Nominated Member of the Legislative Council
- In office 1950–1953

Personal details
- Born: 25 November 1908 Suva, Fiji
- Died: 22 March 1985 (aged 76) Suva, Fiji

= Ben Jannif =

Fijian footballer and politician (1907–1985)

Ben Mohammed Jannif (25 November 1908 – 22 March 1985) was an Indo-Fijian businessman, scout leader, soccer administrator and politician. He was one of the architects of Fiji Indian Football Association and served as a member of the Legislative Council from 1950 to 1953.

== Early life ==
Jannif was born in Suva in November 1908, and educated at the Marist Convent School in Levuka. He began working at Caine's Photographic Studio in 1925, becoming a partner in 1935 and sole owner in 1953, with the company name being changed to Caines Jannif. He was also a director of the Central Manufacturing Company and became the first Indo-Fijian president of the Suva Chamber of Commerce.

Between 1928 and 1938 Jannif was an administrator, coach and referee with Indian Reform League football team and was closely associated with the formation of the Suva, Rewa and Levuka district football teams.

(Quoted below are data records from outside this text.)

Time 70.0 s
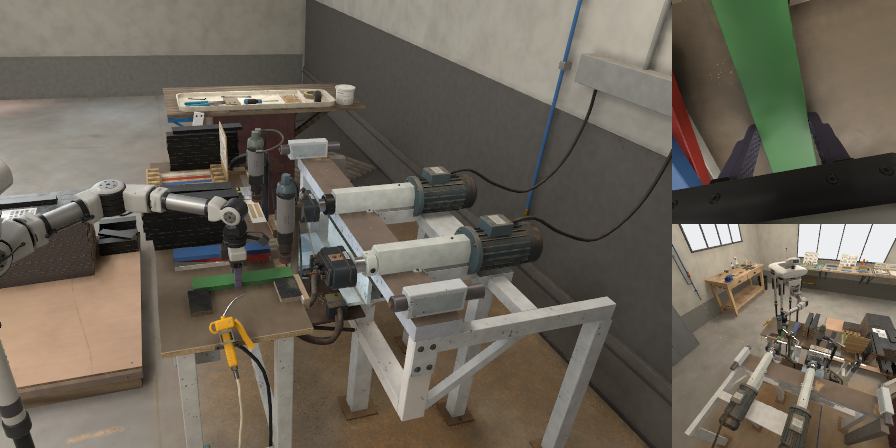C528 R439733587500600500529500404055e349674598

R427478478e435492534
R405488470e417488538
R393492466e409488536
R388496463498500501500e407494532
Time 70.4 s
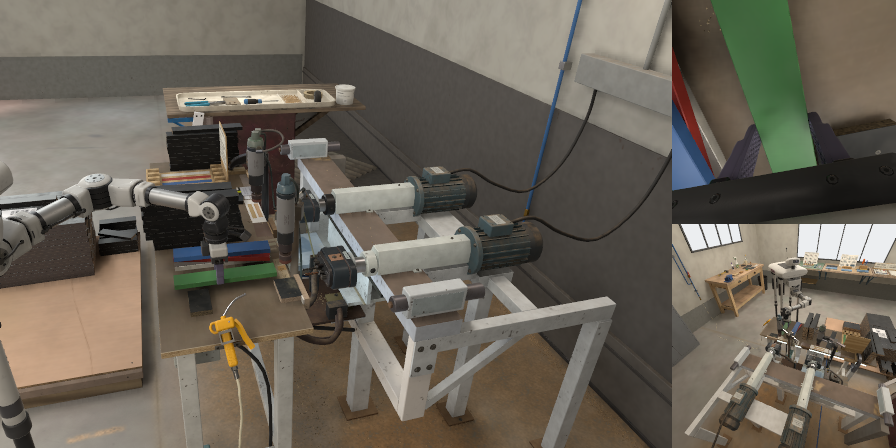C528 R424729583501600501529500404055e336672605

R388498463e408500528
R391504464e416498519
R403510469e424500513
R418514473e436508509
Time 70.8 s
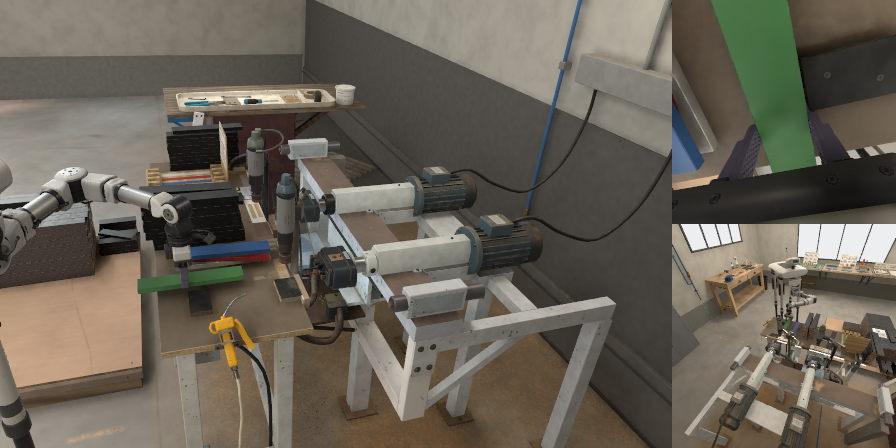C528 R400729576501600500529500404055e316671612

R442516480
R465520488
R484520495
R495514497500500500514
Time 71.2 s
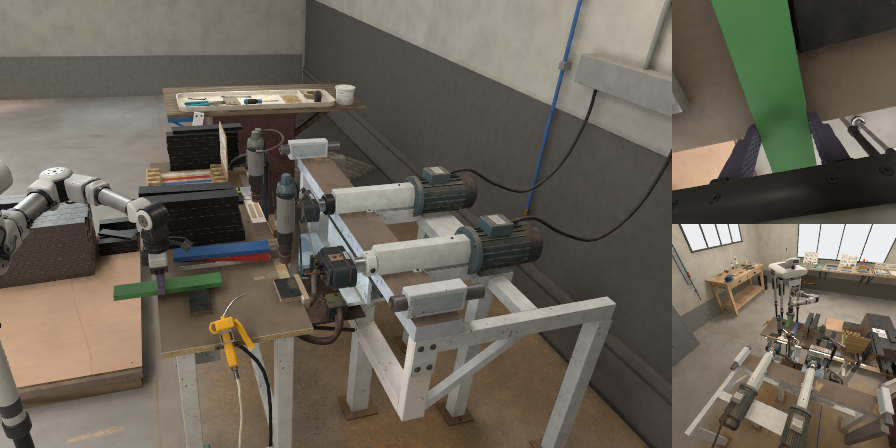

Following the formation of the Fiji Indian Football Association in October 1938, he took on the dual responsibilities of Treasurer (1938–39) and Secretary (1938–44). He worked on the first constitution of the association that was adopted in 1939. He started charging gate fees for entry into soccer tournaments in 1947. He was appointed a life member of the Fiji Football Association for his services to football in Fiji and continued to be actively involved in soccer administration into the 1970s.

Jannif was also involved in other voluntary organisations; he joined the Fiji Scouts Association at an early age and rose to become Chief Scout Commissioner. He was the first Indo-Fijian to hold the King's Scout Badge, attended Jamborees in New Zealand and Australia and was awarded the Silver Acorn for his services to the Scouts movement. He was one of the first locally born members to join the Rotary Club of Suva and was its first Indo-Fijian president. He also served as Vice President of the Royal Society for Prevention of Cruelty to Animals, was a member of the Council of the Automobile Association and contributed to the establishment of the Indian High School in Suva, serving as a member of the school committee. He joined the Fiji Military Forces and remained an active member of the Indian Platoon until it was disbanded in 1940.

In 1950 he was appointed to the Legislative Council as one of the nominated Indo-Fijian members, serving until 1953. He was awarded an MBE in the 1958 Birthday Honours and an OBE in the 1985 New Year Honours. He died in March 1985.